Table 1 Characteristics of studies included in the final meta-analysis of Ki-67 expression and prognosis of NSCLC

All studies included information on disease stage, and the proportion of stages I + II was 67.9 %. IHC was the only technique used to detect Ki-67 expression, using various antibodies and cut-off values (range, 5–50 %), and 2503 (44.70 %) tissue samples had ‘high’ Ki-67 expression (Table 1).

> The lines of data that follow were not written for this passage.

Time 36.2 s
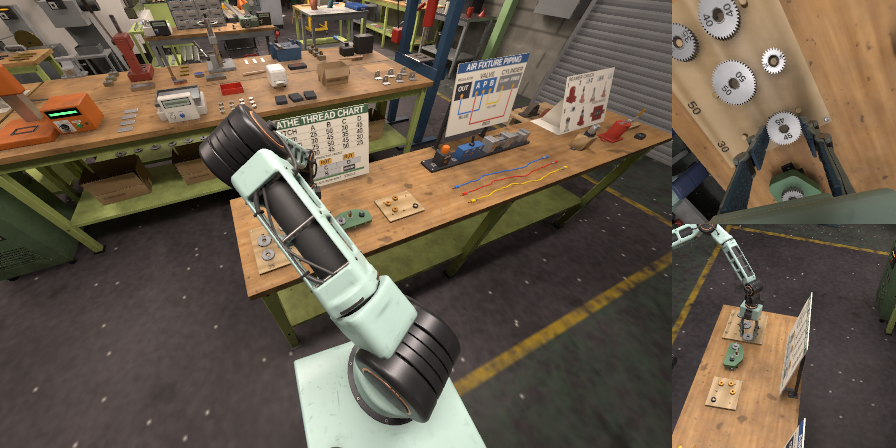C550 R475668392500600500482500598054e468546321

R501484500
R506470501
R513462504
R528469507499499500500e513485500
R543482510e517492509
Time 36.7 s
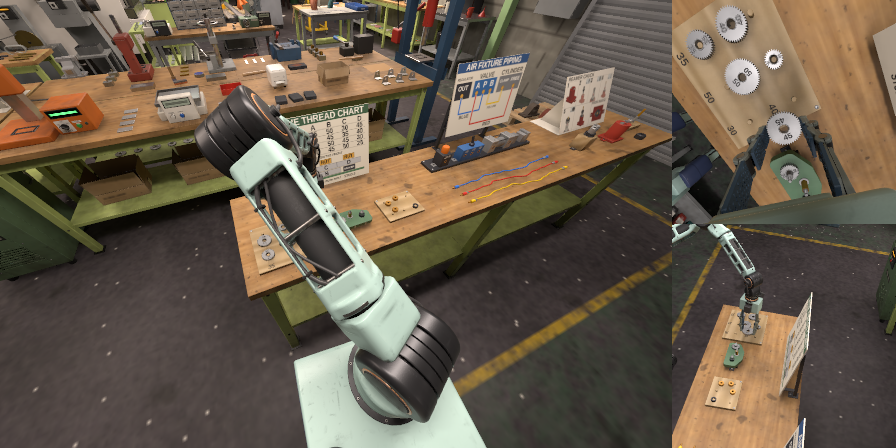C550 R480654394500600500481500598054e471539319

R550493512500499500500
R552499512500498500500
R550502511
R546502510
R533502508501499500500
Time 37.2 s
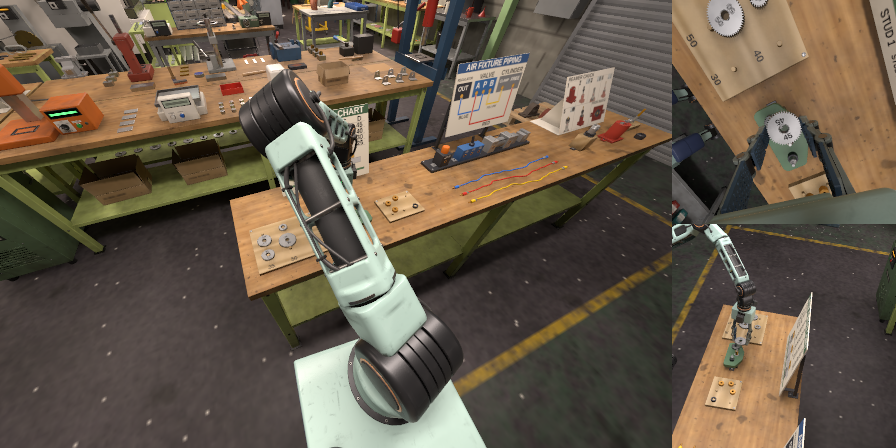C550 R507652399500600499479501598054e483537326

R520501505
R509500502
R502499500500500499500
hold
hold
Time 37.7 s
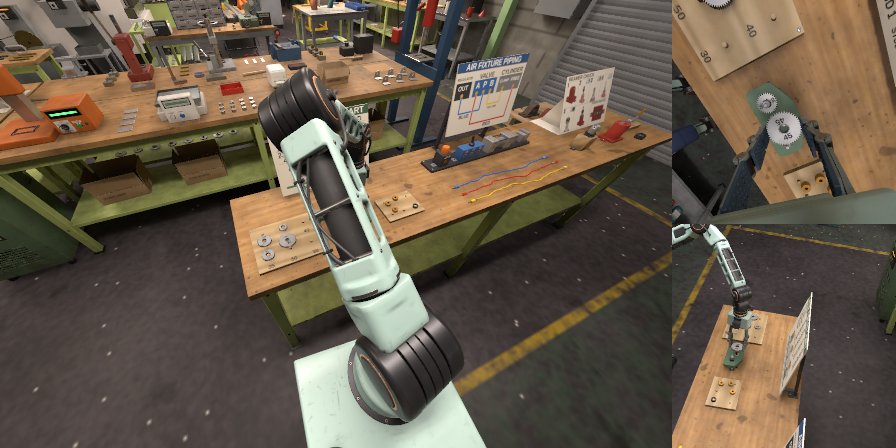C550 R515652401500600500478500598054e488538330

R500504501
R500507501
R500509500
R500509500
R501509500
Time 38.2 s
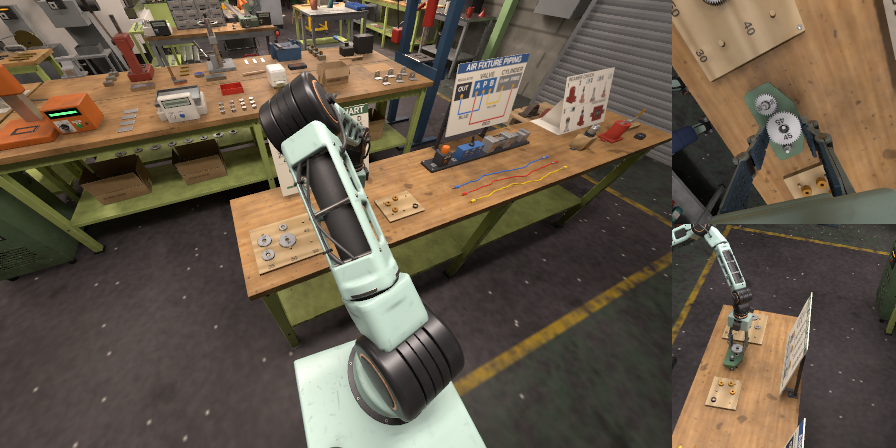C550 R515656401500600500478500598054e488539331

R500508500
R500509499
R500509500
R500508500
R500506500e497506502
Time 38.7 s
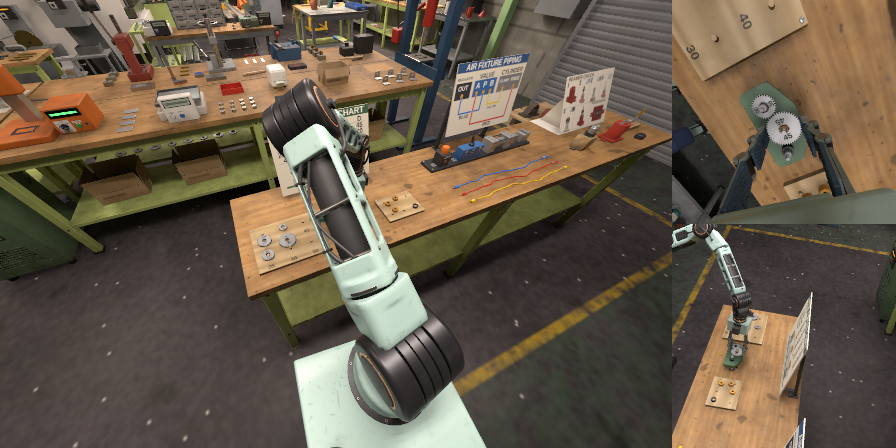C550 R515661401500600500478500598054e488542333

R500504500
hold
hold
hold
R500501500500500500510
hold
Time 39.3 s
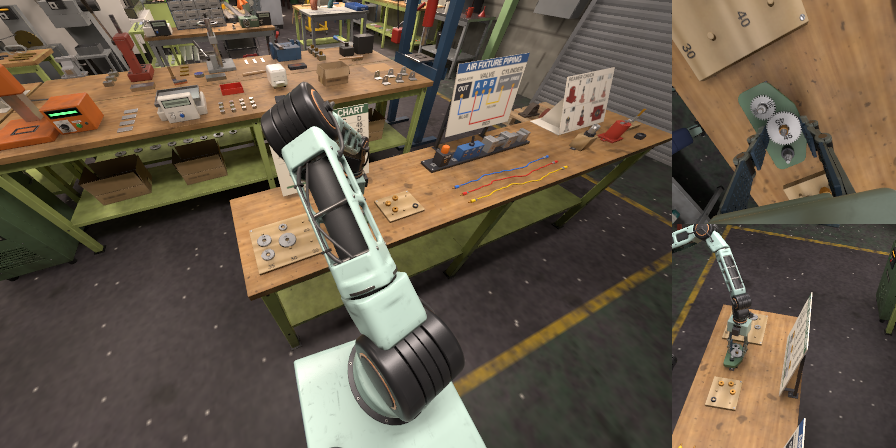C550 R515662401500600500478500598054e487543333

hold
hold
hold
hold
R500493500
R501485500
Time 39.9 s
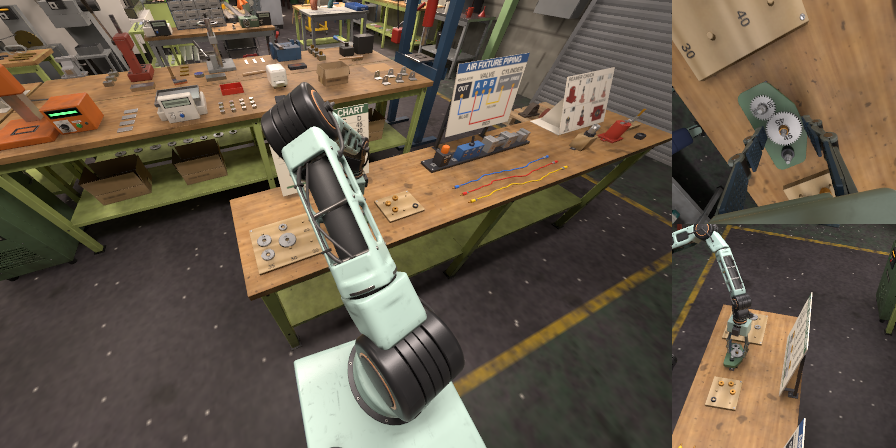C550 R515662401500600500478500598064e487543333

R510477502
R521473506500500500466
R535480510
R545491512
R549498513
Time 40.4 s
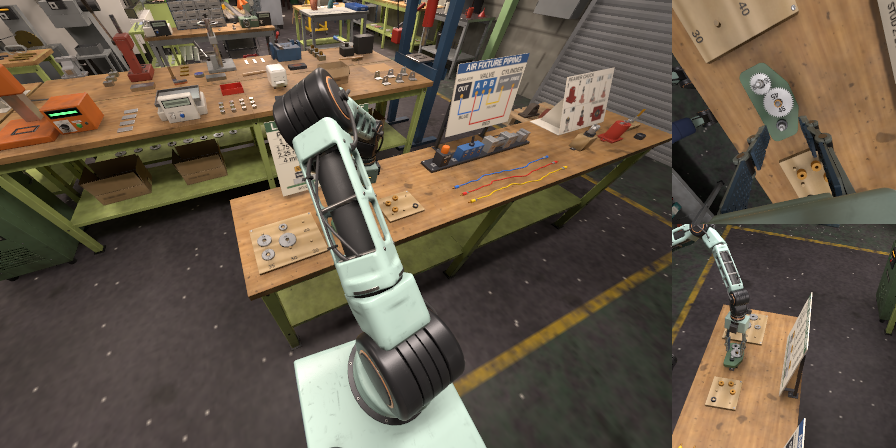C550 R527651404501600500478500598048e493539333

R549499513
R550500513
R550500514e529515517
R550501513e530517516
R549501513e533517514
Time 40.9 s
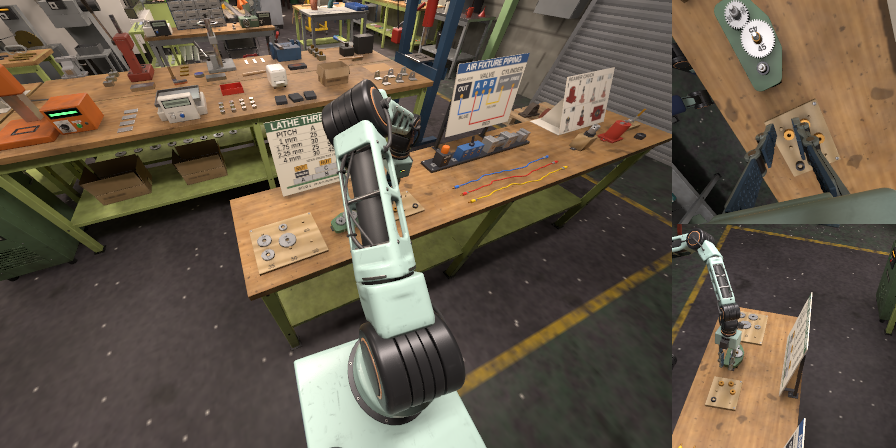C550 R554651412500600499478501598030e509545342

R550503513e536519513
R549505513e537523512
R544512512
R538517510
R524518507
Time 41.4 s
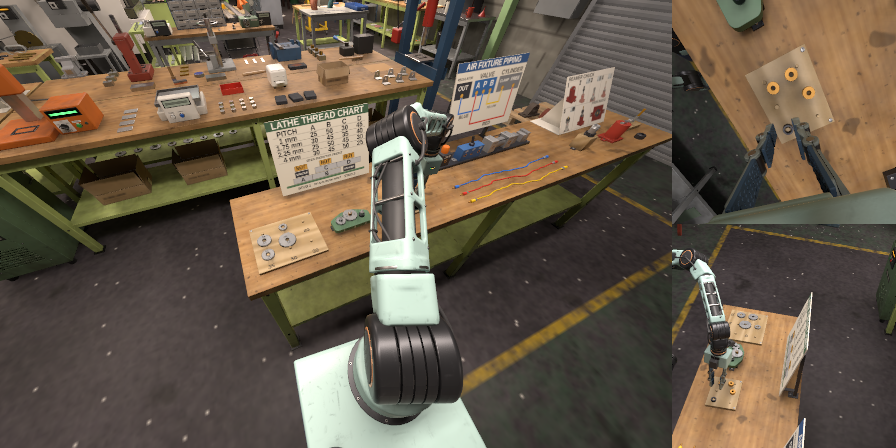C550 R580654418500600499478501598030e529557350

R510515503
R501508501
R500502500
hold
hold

Of the 32 studies, 19 provided HR and 95 % CI values directly, whereas in the other 13 studies, they were calculated from available data (n = 6) or from Kaplan–Meier survival curves (n = 7), as described by Tierney [48]. Of the 32 studies, 20 identified high Ki-67 expression as an indicator of poor prognosis, whereas the remaining 12 studies showed no significant effect of high Ki-67 expression on survival outcome.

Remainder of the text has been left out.